The relationship between Tfh and Tfr cells was not fully understood. Based on the current evidence, Tfh cells may suppress the generation of Tfr cells through secreting IL-21, and IL-21 may play a critical role in the maintenance of Tfh and Tfr cell balance [47]. It was reported that IL-21 was able to suppress Tfr cell-mediated suppressive effects on B cells [48]. In turn, Tfr cells can impair Tfh cells [49]. Taken together, the direct relationship between Tfh and Tfr cells is still unclear. Serial measurements of Tfh and Tfr cells in patients with AAV or in vitro experimental studies may help uncover the causative correlation of Tfh and Tfr cells.
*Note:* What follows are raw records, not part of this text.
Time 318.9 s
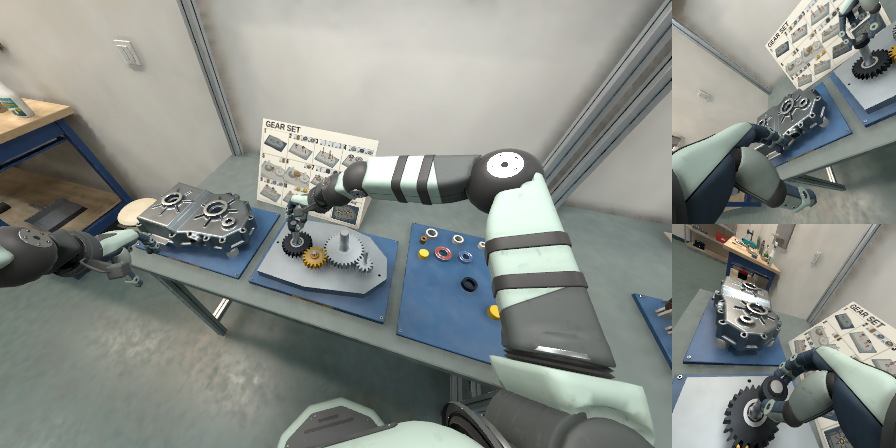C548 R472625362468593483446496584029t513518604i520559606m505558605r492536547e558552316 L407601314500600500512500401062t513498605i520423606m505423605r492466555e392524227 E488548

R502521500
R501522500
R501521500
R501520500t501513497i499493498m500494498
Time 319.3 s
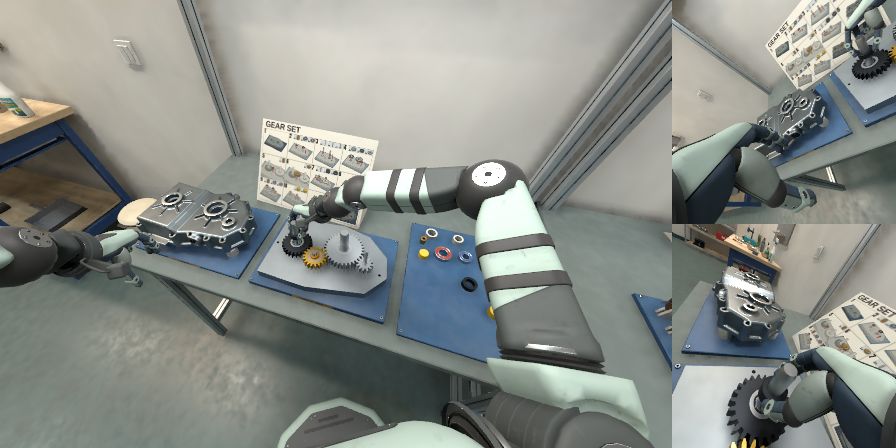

There are some limitations in the present study. The sample size was relatively small. The differences in terms of Tfh, Tfr, Tfh1, and Tfh2 subsets between seronegative and seropositive patients could be analyzed with a larger number of cases. The changes of the Tfh/Tfr ratio that we found in the present study may be not specific to patients with AAV. Changes of the Tfh/Tfr ratio may also be present in other autoimmune diseases such as lupus nephritis, which needs to be tested in future studies. Another limitation is that we only selected patients who achieved remission with standard therapy. The comparison between patients with remission and refractory patients should be helpful to define the utility of Tfh/Tfr as a prognostic factor in patients with AAV. In addition, analyzing the relationship between AAV relapse and Tfh/Tfr or IL-21 levels should be helpful in the prediction of AAV relapse.

5. Conclusion

In conclusion, circulatory Tfh/Tfr ratios, Tfh2/Tfh1 ratios, and plasma IL-21 levels are increased in patients with AAV and may be associated with disease activity, renal injury, and remission in patients with AAV.